Skillshare’s manifesto pitches it as a company that will usher in a ‘learning revolution’, debunking the idea that a college/university degree is the key to success.

Pal Locale – the all-rounder

Pal Locale, as we noted last week, is billed as “a community of pals available for rent by the hour.” Although it hasn’t launched yet, it looks best thought of as an ‘all-rounder’, allowing people to offer themselves out to do just about anything. Want to rent someone for an hour to show you the sights in a city you’re passing through? Or to teach you a new skill? Or just to take you out for the evening? Pal Locale wants to have you covered.

Do these startups have a long-term future?

Startups that offer marketplaces for people and their skills are best thought of as a kind of ‘AirBnB or Couchsurfing for humans rather than property’. Given the traction that the online short-term accommodation rental business has gained in the past year, it’s only natural to see startups riffing on the idea by extending it to people and skills.

In the current economic climate, it makes sense to offer platforms for people to sell themselves. The likes of AirBnB and Couchsurfing, not to mention longer-standing examples like eBay and Craigslist, have shown that the Internet is the best marketplace there is, and there’s clearly money to be made in allowing users to ‘self-serve’ each other with products and services – it may even become a necessity.

Jeff Jarvis recently wrote about ‘The jobless future‘, noting how technological progress was wiping out the need for a wide range of jobs without the prospect of enough new jobs emerging to replace them.

“Our new economy is shrinking because technology leads to efficiency over growth…

Pick an industry: newspapers, say. Untold thousands of jobs have been destroyed and they will not come back. Yes, new jobs will be created by entrepreneurs — that is precisely why I teach entrepreneurial journalism. But in the net, the news industry — make that the news ecosystem — will employ fewer people in companies. There will still be news but it will be far more efficient, thanks to the internet.

Take retail. Borders. Circuit City. Sharper Image. KB Toys. CompUSA. Dead. Every main street and every mall has empty stores that are not going to be filled. Buying things locally for immediate gratification will be a premium service because it is far more efficient — in terms of inventory cost, real estate, staffing — to consolidate and fulfill merchandise at a distance. Wal-Mart isn’t killing retailing. Amazon is. Transparent pricing online will reduce prices and profitability yet more. Retail will be more efficient.”

We’re rapidly approaching a future where big business simply won’t need anywhere near as many people as it used to. However, if people don’t have jobs, they can’t spend money – and what happens to the economy then? What happens to us?
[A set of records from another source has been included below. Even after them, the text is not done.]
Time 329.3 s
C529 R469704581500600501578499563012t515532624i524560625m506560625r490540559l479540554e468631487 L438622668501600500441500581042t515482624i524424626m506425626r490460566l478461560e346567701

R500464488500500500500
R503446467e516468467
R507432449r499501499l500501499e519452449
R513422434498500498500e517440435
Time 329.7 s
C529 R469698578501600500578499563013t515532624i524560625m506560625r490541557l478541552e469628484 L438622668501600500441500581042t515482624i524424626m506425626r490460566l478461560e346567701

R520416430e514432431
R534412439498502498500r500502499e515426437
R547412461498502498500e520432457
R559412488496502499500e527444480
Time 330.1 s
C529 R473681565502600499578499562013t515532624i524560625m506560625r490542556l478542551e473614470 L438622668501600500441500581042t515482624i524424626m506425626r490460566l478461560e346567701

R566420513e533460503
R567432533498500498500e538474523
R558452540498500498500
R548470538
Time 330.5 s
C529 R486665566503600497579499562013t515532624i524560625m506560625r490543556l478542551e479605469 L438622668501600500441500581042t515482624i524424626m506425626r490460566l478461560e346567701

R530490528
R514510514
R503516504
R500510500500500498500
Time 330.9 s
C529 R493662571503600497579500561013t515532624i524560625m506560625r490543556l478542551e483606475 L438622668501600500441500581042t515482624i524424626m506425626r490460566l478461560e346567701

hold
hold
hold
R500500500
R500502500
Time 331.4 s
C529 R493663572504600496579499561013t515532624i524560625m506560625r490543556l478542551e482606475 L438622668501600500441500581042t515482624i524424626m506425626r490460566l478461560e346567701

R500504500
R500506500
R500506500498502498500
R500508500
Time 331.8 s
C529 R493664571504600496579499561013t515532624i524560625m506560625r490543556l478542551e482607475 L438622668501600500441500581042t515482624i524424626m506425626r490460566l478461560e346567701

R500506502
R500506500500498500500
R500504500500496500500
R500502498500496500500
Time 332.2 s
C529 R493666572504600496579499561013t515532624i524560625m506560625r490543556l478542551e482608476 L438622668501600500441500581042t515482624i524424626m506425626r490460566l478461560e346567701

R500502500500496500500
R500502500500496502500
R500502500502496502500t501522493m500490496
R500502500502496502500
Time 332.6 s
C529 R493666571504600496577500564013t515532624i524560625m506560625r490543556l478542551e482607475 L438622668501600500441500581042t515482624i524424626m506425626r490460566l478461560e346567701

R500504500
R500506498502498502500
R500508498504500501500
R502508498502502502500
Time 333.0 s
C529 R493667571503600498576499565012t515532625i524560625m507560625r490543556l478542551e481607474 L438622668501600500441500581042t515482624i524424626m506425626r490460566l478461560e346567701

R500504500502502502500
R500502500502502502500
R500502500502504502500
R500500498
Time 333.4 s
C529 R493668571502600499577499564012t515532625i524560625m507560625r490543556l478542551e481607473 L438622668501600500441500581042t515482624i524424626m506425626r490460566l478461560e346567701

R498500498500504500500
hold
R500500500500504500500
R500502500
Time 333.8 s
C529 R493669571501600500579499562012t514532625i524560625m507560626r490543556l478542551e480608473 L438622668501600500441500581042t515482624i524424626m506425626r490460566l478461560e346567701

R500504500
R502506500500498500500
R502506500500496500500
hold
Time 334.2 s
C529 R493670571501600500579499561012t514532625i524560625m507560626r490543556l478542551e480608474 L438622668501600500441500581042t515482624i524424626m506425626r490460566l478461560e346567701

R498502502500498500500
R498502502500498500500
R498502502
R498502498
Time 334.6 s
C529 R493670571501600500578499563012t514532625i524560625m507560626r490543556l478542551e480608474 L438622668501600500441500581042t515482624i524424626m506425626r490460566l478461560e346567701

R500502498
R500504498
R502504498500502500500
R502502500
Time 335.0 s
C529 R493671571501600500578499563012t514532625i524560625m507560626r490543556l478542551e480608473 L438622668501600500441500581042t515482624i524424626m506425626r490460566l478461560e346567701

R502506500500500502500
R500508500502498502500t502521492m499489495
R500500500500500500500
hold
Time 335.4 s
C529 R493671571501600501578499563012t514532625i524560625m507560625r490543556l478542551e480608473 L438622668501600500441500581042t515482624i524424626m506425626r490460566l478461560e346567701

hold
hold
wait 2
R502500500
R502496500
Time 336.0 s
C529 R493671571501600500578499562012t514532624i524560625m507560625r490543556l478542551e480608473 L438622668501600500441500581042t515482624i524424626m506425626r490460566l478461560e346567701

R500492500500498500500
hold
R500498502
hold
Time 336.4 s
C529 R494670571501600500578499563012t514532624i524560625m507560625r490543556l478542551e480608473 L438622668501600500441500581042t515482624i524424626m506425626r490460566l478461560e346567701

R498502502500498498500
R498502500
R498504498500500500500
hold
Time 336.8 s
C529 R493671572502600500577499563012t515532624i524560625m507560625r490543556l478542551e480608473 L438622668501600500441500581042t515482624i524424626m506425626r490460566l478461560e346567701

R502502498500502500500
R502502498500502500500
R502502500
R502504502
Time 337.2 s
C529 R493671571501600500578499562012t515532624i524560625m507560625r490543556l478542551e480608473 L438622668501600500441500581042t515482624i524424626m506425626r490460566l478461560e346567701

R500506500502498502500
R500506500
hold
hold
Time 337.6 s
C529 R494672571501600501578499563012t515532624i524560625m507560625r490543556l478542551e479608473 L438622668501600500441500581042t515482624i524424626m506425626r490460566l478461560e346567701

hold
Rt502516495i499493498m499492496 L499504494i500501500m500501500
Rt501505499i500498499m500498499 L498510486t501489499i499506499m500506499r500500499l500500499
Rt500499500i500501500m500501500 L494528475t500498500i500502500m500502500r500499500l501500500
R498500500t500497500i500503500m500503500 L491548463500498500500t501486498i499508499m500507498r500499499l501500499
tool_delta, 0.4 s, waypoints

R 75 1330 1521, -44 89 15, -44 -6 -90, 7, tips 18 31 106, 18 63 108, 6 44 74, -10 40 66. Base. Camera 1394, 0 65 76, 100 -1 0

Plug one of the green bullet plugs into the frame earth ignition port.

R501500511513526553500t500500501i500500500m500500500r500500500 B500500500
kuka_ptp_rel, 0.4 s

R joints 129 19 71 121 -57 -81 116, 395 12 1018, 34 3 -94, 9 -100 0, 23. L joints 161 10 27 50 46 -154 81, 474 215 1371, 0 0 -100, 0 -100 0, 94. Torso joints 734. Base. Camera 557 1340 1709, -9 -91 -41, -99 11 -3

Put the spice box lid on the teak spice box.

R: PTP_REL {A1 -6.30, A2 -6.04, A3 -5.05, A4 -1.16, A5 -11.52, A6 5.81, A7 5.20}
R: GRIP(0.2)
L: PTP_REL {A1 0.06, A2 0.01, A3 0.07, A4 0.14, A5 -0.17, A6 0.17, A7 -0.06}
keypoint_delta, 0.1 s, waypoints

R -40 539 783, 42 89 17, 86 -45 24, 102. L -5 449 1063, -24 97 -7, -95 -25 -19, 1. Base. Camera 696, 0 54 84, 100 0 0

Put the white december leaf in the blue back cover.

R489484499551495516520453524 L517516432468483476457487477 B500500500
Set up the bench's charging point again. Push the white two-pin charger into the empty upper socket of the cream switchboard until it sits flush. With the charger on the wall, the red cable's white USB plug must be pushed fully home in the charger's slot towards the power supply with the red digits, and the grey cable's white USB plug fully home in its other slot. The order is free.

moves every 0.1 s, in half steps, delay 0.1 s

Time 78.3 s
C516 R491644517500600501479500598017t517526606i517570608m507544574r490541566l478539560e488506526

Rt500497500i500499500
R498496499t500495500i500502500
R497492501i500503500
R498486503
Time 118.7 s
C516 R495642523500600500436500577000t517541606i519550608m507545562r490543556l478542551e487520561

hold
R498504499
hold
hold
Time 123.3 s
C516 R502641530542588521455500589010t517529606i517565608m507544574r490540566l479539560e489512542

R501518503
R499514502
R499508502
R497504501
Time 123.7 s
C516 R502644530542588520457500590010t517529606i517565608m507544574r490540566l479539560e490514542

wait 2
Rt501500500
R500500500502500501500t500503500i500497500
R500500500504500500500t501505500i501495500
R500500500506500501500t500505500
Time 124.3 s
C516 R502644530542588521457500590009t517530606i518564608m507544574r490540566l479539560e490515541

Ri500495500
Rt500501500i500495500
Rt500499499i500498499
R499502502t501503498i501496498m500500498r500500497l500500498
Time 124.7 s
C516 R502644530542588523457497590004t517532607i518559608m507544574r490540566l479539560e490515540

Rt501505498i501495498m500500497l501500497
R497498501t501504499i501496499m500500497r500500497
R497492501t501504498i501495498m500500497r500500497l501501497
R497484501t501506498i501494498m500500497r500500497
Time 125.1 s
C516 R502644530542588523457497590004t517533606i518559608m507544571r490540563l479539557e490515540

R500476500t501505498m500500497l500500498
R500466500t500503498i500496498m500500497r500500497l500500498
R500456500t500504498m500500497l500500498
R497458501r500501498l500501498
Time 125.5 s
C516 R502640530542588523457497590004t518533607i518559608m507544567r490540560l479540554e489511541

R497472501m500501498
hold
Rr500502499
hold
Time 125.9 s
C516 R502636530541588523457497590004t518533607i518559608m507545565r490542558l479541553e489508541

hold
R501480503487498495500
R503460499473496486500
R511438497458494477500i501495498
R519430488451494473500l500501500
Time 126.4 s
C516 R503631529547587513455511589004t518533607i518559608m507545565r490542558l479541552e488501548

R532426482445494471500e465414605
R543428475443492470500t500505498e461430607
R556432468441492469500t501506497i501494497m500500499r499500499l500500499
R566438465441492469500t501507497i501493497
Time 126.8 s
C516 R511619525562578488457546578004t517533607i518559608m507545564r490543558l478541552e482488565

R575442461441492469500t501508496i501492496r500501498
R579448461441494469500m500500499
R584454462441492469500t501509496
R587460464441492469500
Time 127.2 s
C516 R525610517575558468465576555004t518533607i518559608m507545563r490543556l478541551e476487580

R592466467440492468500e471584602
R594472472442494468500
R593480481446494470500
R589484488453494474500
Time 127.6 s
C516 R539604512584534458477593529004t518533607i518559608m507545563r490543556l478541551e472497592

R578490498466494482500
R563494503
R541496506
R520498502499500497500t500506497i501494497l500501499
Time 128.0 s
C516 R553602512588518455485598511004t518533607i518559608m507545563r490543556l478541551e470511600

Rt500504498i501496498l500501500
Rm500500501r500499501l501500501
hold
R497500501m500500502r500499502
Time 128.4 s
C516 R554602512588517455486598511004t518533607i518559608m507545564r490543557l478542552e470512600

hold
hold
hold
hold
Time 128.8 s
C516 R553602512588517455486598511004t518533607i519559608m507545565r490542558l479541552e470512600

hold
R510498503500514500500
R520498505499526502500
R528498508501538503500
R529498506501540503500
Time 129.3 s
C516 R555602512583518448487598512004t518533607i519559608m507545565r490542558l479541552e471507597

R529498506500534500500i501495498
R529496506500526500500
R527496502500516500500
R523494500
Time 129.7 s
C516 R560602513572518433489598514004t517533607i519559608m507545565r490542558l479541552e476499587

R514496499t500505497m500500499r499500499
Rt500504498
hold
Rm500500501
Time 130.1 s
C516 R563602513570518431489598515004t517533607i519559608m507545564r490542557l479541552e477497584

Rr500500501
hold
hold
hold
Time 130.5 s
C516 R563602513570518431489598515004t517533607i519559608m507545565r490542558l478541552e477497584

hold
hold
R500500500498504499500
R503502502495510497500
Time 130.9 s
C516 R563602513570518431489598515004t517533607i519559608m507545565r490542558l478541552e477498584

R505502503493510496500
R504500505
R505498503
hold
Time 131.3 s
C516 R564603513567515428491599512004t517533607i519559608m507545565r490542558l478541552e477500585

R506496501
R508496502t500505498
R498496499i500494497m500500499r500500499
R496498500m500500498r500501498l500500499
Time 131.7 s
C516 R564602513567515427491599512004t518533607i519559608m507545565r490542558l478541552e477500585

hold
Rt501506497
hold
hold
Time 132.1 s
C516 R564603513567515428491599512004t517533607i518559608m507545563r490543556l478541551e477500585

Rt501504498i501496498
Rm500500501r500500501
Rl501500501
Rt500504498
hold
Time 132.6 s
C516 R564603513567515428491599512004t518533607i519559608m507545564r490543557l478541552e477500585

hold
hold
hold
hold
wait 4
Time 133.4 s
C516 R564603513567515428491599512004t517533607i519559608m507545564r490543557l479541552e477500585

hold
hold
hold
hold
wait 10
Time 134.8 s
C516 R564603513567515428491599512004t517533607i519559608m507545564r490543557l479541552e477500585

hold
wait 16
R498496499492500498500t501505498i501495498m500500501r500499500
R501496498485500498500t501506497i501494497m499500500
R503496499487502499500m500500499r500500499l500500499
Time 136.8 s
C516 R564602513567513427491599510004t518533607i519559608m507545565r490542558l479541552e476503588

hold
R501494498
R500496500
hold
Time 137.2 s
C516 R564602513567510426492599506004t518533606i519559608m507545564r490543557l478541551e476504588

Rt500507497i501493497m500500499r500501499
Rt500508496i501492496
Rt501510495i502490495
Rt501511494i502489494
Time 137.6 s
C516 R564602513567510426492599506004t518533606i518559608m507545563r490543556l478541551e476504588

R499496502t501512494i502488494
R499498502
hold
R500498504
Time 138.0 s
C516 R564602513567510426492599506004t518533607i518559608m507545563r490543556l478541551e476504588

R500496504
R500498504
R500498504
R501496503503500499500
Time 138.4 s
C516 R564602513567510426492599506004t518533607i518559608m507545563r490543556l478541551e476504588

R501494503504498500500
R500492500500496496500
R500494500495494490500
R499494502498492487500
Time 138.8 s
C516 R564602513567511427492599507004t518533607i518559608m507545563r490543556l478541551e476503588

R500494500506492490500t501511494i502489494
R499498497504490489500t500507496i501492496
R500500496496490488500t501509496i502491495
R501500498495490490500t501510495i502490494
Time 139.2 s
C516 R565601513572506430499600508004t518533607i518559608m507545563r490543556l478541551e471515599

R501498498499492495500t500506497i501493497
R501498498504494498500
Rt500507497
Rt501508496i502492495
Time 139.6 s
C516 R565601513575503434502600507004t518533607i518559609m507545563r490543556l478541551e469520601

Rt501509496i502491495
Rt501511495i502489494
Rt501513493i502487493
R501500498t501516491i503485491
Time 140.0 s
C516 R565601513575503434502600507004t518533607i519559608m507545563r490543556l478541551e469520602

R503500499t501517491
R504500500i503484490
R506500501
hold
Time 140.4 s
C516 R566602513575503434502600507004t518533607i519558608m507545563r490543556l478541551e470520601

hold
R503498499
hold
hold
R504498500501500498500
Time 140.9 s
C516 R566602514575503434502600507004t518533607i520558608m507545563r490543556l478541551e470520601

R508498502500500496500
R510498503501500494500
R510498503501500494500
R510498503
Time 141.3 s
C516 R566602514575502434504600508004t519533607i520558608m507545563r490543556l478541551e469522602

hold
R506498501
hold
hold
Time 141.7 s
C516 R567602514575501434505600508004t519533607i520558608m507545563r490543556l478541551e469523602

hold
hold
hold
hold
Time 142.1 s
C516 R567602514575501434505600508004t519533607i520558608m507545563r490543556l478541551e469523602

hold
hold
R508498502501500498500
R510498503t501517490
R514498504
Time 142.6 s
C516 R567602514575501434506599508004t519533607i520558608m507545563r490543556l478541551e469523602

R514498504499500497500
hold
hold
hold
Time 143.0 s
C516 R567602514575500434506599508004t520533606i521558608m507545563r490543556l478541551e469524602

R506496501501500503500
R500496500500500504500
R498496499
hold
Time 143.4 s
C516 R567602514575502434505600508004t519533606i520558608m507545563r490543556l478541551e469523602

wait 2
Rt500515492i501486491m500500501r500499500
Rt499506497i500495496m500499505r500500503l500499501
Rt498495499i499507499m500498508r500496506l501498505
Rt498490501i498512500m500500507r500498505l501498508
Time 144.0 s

Self-service labor markets like the websites we’ve detailed here are one way that people can make money directly from each other. While none of the startups we’ve mentioned here pretend that they’re offering participants anything more than the chance of a little extra income (there are no promises of being able to make a full-time living from them), they are clearly well positioned to capitalize on a future where many more of us may need to become self-employed  service providers, offering whatever skills we have directly to those who need them.

There’s no telling what the future of the economy holds, but peer-to-peer transactions look set to be a big part of it, simply by necessity. However, while we can expect more startups like the ones above to emerge to tackle the supply side of this equation, the unknown quantity remains demand. Do enough people want to buy services directly from others to make businesses like these viable on a large scale? That’s the gamble that the likes of Skillshare and TaskRabbit are taking.